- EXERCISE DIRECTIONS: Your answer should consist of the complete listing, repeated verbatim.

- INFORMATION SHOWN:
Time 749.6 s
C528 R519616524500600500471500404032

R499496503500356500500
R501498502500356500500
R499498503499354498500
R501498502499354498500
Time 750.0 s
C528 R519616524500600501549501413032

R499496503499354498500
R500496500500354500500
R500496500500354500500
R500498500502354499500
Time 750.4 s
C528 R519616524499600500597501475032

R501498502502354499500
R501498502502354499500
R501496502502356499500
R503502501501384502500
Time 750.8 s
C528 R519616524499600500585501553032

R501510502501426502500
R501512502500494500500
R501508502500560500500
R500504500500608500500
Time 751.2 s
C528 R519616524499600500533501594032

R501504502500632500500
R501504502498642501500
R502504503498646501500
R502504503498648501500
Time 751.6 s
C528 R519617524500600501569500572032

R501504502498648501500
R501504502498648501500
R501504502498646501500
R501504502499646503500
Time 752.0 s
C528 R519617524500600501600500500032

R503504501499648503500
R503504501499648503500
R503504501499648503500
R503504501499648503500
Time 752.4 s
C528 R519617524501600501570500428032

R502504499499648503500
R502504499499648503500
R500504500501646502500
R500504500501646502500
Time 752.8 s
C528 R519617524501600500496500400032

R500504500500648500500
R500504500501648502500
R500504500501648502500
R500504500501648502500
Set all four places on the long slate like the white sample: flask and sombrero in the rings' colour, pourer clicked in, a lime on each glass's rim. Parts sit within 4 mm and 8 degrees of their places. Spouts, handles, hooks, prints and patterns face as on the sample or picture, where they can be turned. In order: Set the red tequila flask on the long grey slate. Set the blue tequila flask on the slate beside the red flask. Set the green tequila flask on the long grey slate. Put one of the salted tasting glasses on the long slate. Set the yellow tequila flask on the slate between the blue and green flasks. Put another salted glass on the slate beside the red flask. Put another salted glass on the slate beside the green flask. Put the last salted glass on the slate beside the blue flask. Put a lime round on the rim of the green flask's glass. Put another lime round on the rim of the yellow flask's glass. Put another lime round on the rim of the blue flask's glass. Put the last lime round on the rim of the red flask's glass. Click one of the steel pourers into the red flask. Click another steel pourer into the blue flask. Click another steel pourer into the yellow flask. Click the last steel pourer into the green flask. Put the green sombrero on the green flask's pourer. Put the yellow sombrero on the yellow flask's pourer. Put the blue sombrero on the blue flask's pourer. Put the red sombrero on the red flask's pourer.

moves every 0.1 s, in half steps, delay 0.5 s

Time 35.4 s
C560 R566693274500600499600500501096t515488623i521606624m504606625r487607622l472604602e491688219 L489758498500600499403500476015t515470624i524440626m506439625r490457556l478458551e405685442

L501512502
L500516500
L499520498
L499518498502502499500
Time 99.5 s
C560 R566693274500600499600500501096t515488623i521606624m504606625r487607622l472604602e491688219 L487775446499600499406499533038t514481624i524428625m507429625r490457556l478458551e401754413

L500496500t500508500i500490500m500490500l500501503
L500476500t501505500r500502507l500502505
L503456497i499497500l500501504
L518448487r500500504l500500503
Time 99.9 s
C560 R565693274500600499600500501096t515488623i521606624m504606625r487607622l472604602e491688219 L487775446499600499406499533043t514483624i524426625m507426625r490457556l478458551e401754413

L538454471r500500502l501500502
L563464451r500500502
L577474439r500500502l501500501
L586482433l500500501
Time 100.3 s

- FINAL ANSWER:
Time 749.6 s
C528 R519616524500600500471500404032

R499496503500356500500
R501498502500356500500
R499498503499354498500
R501498502499354498500
Time 750.0 s
C528 R519616524500600501549501413032

R499496503499354498500
R500496500500354500500
R500496500500354500500
R500498500502354499500
Time 750.4 s
C528 R519616524499600500597501475032

R501498502502354499500
R501498502502354499500
R501496502502356499500
R503502501501384502500
Time 750.8 s
C528 R519616524499600500585501553032

R501510502501426502500
R501512502500494500500
R501508502500560500500
R500504500500608500500
Time 751.2 s
C528 R519616524499600500533501594032

R501504502500632500500
R501504502498642501500
R502504503498646501500
R502504503498648501500
Time 751.6 s
C528 R519617524500600501569500572032

R501504502498648501500
R501504502498648501500
R501504502498646501500
R501504502499646503500
Time 752.0 s
C528 R519617524500600501600500500032

R503504501499648503500
R503504501499648503500
R503504501499648503500
R503504501499648503500
Time 752.4 s
C528 R519617524501600501570500428032

R502504499499648503500
R502504499499648503500
R500504500501646502500
R500504500501646502500
Time 752.8 s
C528 R519617524501600500496500400032

R500504500500648500500
R500504500501648502500
R500504500501648502500
R500504500501648502500
Set all four places on the long slate like the white sample: flask and sombrero in the rings' colour, pourer clicked in, a lime on each glass's rim. Parts sit within 4 mm and 8 degrees of their places. Spouts, handles, hooks, prints and patterns face as on the sample or picture, where they can be turned. In order: Set the red tequila flask on the long grey slate. Set the blue tequila flask on the slate beside the red flask. Set the green tequila flask on the long grey slate. Put one of the salted tasting glasses on the long slate. Set the yellow tequila flask on the slate between the blue and green flasks. Put another salted glass on the slate beside the red flask. Put another salted glass on the slate beside the green flask. Put the last salted glass on the slate beside the blue flask. Put a lime round on the rim of the green flask's glass. Put another lime round on the rim of the yellow flask's glass. Put another lime round on the rim of the blue flask's glass. Put the last lime round on the rim of the red flask's glass. Click one of the steel pourers into the red flask. Click another steel pourer into the blue flask. Click another steel pourer into the yellow flask. Click the last steel pourer into the green flask. Put the green sombrero on the green flask's pourer. Put the yellow sombrero on the yellow flask's pourer. Put the blue sombrero on the blue flask's pourer. Put the red sombrero on the red flask's pourer.

moves every 0.1 s, in half steps, delay 0.5 s

Time 35.4 s
C560 R566693274500600499600500501096t515488623i521606624m504606625r487607622l472604602e491688219 L489758498500600499403500476015t515470624i524440626m506439625r490457556l478458551e405685442

L501512502
L500516500
L499520498
L499518498502502499500
Time 99.5 s
C560 R566693274500600499600500501096t515488623i521606624m504606625r487607622l472604602e491688219 L487775446499600499406499533038t514481624i524428625m507429625r490457556l478458551e401754413

L500496500t500508500i500490500m500490500l500501503
L500476500t501505500r500502507l500502505
L503456497i499497500l500501504
L518448487r500500504l500500503
Time 99.9 s
C560 R565693274500600499600500501096t515488623i521606624m504606625r487607622l472604602e491688219 L487775446499600499406499533043t514483624i524426625m507426625r490457556l478458551e401754413

L538454471r500500502l501500502
L563464451r500500502
L577474439r500500502l501500501
L586482433l500500501
Time 100.3 s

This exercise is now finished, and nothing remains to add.